A Place to Breathe

When my mother died on December 18, 1983, my childhood ended.

I was twelve years old.

The first Mother’s Day afterward, my sister Carol and I were in a department store together when I told her we needed to buy Momma a card. I said it instinctively, without thinking. For one brief moment, life returned to normal. My brain reached backward into the world as it had once existed and grabbed hold of an ordinary task.

Buy Momma a Mother’s Day card.

I think Carol may have thought I was trying to be funny at first. Maybe cruel in the careless way little brothers sometimes are. But then it hit me.

I remembered.

Not gently, either. It all came back at once. The hospital. The loss. The finality of it. The horrible understanding that there would never again be a card to buy.

Carol had to lead me out of the store because I couldn’t see through the sudden onslaught of tears, and I suddenly couldn’t breathe.

That moment stayed with me for years. Decades, really.

Sometimes grief does that. It waits quietly behind ordinary things. A greeting card aisle. A smell. A song. A holiday. Then suddenly you are no longer standing in the present moment at all. You are twelve years old again, reliving the exact second your world split into Before and After.

I think that’s part of why Phoenix affected me the way it did. Childhood trauma didn’t happen to me there. I’ve never been a drunk there. People didn’t abandon me there. Quite the opposite, really. It was healing, and acceptance. Adoption.

People hear me talk about Phoenix and assume I’m chasing fantasy. But the truth is much smaller and much more human than that.

I don’t dream about luxury high-rises or wealth or becoming someone important.

I dream about peace.

I picture a modest apartment with history in its walls. The kind of place a person slowly transforms into home. I picture early mornings and long workdays and neighbors who know my name.
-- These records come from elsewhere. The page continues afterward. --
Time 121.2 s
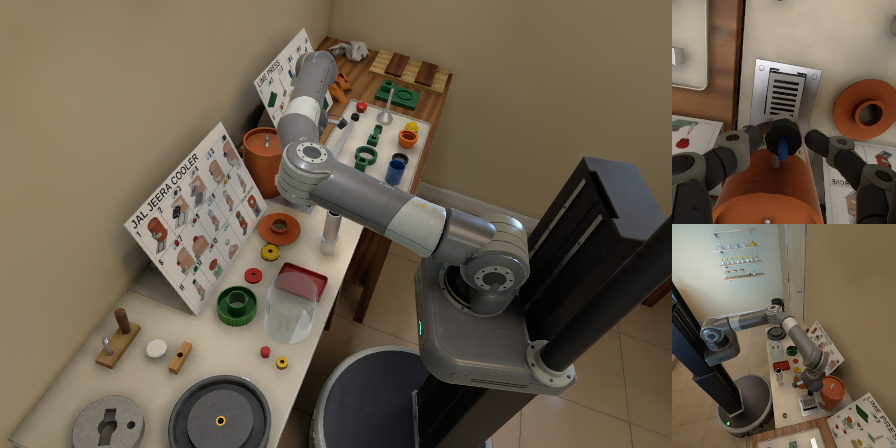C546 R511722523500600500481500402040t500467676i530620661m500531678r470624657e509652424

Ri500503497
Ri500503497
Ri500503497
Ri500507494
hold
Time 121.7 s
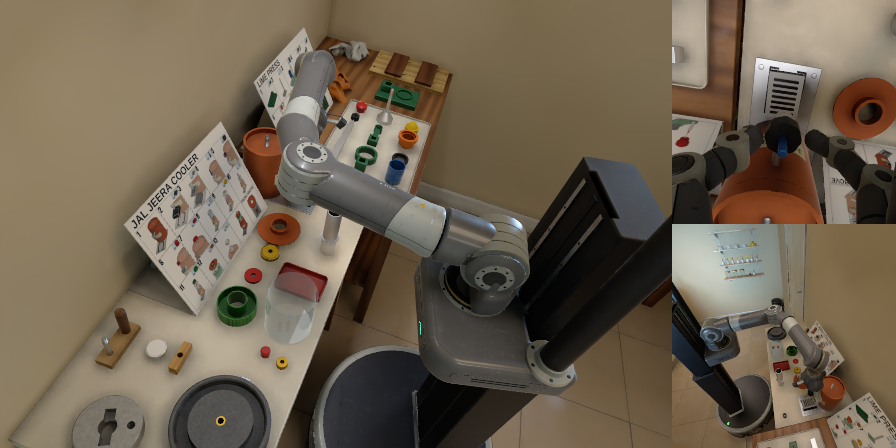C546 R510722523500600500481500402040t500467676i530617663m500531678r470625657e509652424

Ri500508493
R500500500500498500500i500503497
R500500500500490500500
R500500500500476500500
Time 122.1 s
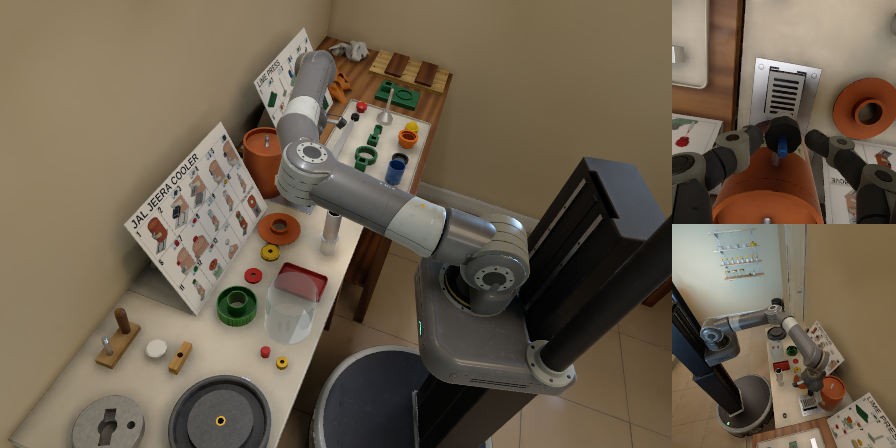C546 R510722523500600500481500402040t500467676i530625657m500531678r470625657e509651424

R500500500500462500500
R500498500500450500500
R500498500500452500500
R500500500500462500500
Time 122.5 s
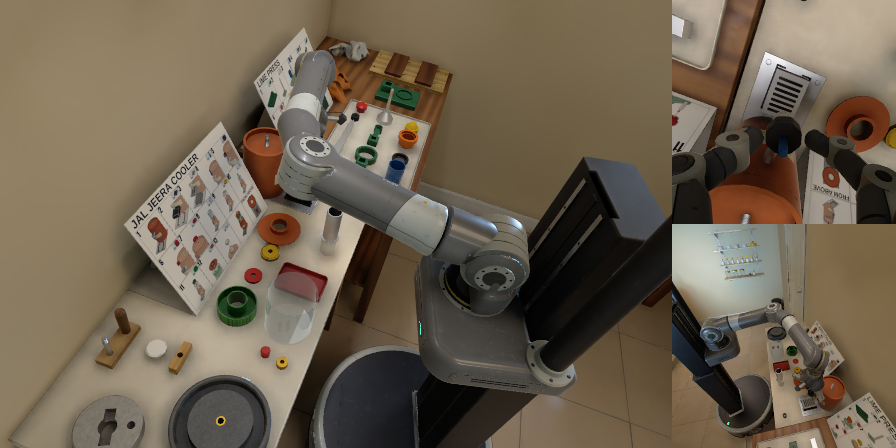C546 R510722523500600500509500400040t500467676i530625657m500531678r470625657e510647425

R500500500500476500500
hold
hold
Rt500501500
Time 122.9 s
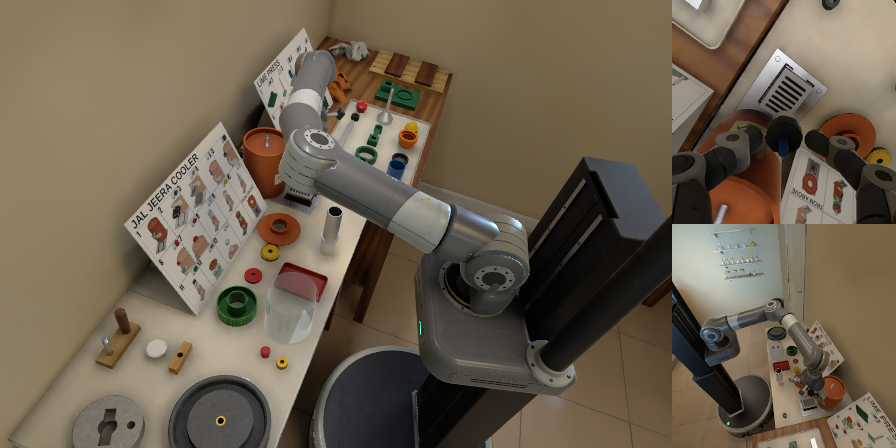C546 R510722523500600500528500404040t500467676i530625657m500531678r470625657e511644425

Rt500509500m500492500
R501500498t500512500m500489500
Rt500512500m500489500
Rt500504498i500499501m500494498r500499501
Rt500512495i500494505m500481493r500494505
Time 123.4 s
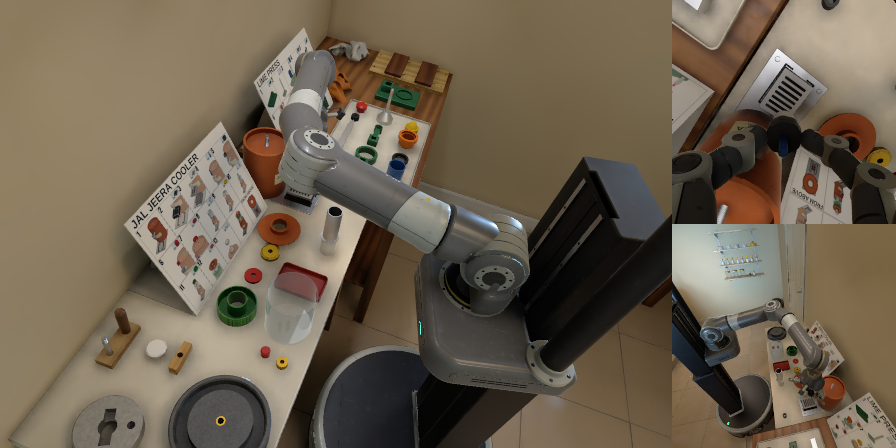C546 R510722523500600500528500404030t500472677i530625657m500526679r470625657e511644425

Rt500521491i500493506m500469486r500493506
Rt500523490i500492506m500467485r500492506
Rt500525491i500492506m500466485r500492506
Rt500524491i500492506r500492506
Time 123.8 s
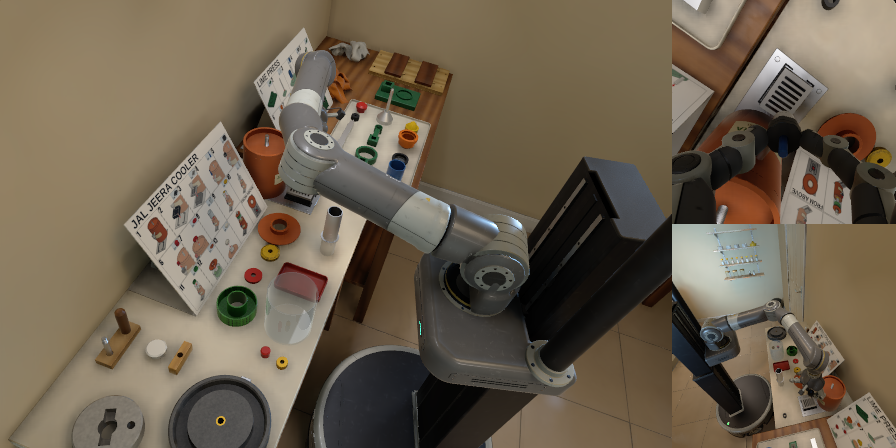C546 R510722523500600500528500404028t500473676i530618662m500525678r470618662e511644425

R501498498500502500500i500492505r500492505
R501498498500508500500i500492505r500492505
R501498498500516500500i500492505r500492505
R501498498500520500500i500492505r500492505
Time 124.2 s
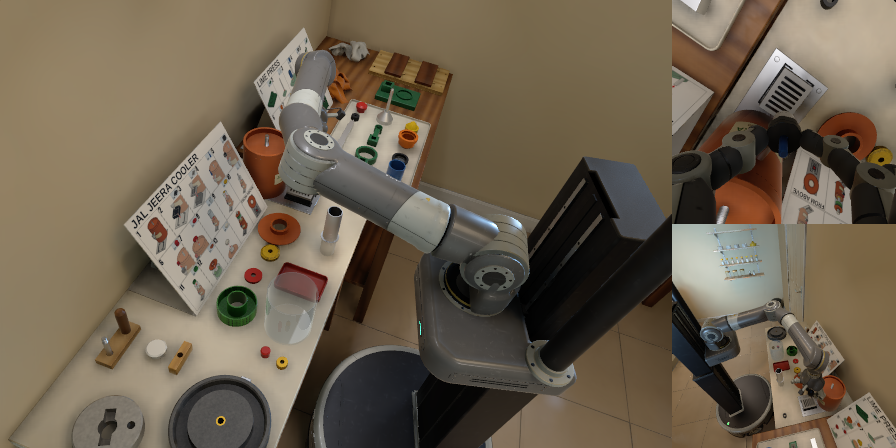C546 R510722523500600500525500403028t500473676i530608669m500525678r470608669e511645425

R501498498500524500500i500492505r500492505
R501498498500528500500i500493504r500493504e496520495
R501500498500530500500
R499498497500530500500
I imagine children in the neighborhood eventually calling me Uncle Ray, or maybe even Tío Ramón - if I’m lucky enough to earn that.

I imagine desert sunsets painting the sky behind the silhouettes of palm trees and mountain ridges. The feeling of light and life and renewed hope. I envision possibility.

I see freedom.

Not freedom from responsibility. Freedom to finally exhale.

Because that’s what the desert gave me the first time I arrived there. Not excitement exactly. Not escape.

Relief. Rest. A sense that it was okay to be broken, and also possible to be healed.

For the first time since childhood, I felt my spirit unclench.

Every time my plane leaves Phoenix Sky Harbor, I feel something I struggle to explain to people. It reminds me of my sister leading me out of that department store all those years ago. That same ache of being pulled away from the place where, for one fleeting moment, everything felt whole again.

But I think I finally understand something now.

Peace is not betrayal, and wanting joy after grief is not abandonment.

And if my mother were here today, she would not tell me to stop dreaming. She would probably already have me packed and halfway to Arizona.

I often picture her there.

Happy.

And somehow, when I picture that version of her standing beneath a desert sunset, smiling because her son finally found a place where he could breathe again, the guilt disappears for a little while.

Maybe that’s what healing actually is.

Not forgetting the people we lost.

Just finally allowing ourselves to keep living after they’re gone.